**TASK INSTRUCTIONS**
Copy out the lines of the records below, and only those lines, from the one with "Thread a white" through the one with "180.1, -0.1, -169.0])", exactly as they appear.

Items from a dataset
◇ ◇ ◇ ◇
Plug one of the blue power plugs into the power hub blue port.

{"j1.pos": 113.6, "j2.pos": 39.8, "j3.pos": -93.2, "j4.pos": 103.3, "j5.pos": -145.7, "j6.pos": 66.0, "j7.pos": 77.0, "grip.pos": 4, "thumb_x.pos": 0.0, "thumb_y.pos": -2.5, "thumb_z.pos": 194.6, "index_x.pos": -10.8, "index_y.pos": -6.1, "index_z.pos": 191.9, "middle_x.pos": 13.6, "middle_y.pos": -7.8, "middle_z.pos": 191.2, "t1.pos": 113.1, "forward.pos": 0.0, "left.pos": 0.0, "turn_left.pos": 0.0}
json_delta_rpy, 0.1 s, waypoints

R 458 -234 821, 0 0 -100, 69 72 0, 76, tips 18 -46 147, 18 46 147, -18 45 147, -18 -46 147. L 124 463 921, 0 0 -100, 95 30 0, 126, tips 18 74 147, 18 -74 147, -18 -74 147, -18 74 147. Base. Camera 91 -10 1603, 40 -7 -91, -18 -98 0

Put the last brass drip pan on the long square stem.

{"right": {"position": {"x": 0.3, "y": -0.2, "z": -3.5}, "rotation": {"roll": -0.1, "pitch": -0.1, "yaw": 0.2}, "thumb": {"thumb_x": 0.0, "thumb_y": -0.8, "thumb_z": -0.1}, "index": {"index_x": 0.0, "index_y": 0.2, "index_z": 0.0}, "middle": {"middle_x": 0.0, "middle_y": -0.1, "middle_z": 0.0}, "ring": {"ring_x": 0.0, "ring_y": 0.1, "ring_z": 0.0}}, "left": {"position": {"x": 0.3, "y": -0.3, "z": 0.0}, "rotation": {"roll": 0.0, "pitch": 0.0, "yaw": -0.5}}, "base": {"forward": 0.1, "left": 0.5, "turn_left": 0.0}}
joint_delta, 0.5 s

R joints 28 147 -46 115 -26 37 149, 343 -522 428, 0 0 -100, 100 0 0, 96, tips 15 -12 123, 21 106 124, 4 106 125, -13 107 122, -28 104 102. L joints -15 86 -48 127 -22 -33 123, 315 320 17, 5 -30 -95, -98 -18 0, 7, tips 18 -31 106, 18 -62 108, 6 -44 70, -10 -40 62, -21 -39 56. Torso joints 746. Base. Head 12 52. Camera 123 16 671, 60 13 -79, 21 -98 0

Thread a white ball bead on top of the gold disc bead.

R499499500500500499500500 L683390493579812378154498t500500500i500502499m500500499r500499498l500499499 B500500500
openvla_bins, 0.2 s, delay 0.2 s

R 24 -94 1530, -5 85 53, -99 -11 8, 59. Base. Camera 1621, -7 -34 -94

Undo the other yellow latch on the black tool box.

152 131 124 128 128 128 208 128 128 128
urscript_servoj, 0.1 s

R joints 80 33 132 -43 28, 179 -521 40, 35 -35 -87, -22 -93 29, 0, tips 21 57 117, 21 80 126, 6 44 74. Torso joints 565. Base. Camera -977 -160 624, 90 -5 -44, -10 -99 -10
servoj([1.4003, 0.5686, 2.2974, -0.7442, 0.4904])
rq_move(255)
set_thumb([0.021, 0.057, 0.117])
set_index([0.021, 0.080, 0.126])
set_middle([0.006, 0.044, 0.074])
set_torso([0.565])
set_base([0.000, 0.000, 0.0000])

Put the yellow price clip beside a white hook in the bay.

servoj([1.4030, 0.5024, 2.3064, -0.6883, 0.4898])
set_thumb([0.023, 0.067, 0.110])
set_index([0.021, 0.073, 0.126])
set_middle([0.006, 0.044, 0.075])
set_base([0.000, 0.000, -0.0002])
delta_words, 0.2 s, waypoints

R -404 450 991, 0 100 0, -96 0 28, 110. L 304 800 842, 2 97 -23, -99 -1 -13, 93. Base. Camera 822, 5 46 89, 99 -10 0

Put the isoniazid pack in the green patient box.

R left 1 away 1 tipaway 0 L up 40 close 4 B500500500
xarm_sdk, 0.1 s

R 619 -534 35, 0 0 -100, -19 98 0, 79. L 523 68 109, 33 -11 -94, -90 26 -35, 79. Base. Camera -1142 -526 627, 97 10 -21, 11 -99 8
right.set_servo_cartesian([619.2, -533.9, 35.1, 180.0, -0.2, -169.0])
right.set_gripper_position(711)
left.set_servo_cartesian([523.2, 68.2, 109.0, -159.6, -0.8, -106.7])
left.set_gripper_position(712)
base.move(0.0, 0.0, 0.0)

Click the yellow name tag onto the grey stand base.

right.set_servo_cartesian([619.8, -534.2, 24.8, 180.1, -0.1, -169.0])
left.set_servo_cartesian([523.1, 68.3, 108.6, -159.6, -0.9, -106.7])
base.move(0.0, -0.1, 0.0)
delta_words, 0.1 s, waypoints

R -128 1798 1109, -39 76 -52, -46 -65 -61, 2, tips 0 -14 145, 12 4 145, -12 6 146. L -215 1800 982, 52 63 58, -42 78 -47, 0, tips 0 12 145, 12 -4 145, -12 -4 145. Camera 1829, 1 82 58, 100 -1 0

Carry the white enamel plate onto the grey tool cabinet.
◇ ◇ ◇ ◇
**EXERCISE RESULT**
Thread a white ball bead on top of the gold disc bead.

R499499500500500499500500 L683390493579812378154498t500500500i500502499m500500499r500499498l500499499 B500500500
openvla_bins, 0.2 s, delay 0.2 s

R 24 -94 1530, -5 85 53, -99 -11 8, 59. Base. Camera 1621, -7 -34 -94

Undo the other yellow latch on the black tool box.

152 131 124 128 128 128 208 128 128 128
urscript_servoj, 0.1 s

R joints 80 33 132 -43 28, 179 -521 40, 35 -35 -87, -22 -93 29, 0, tips 21 57 117, 21 80 126, 6 44 74. Torso joints 565. Base. Camera -977 -160 624, 90 -5 -44, -10 -99 -10
servoj([1.4003, 0.5686, 2.2974, -0.7442, 0.4904])
rq_move(255)
set_thumb([0.021, 0.057, 0.117])
set_index([0.021, 0.080, 0.126])
set_middle([0.006, 0.044, 0.074])
set_torso([0.565])
set_base([0.000, 0.000, 0.0000])

Put the yellow price clip beside a white hook in the bay.

servoj([1.4030, 0.5024, 2.3064, -0.6883, 0.4898])
set_thumb([0.023, 0.067, 0.110])
set_index([0.021, 0.073, 0.126])
set_middle([0.006, 0.044, 0.075])
set_base([0.000, 0.000, -0.0002])
delta_words, 0.2 s, waypoints

R -404 450 991, 0 100 0, -96 0 28, 110. L 304 800 842, 2 97 -23, -99 -1 -13, 93. Base. Camera 822, 5 46 89, 99 -10 0

Put the isoniazid pack in the green patient box.

R left 1 away 1 tipaway 0 L up 40 close 4 B500500500
xarm_sdk, 0.1 s

R 619 -534 35, 0 0 -100, -19 98 0, 79. L 523 68 109, 33 -11 -94, -90 26 -35, 79. Base. Camera -1142 -526 627, 97 10 -21, 11 -99 8
right.set_servo_cartesian([619.2, -533.9, 35.1, 180.0, -0.2, -169.0])
right.set_gripper_position(711)
left.set_servo_cartesian([523.2, 68.2, 109.0, -159.6, -0.8, -106.7])
left.set_gripper_position(712)
base.move(0.0, 0.0, 0.0)

Click the yellow name tag onto the grey stand base.

right.set_servo_cartesian([619.8, -534.2, 24.8, 180.1, -0.1, -169.0])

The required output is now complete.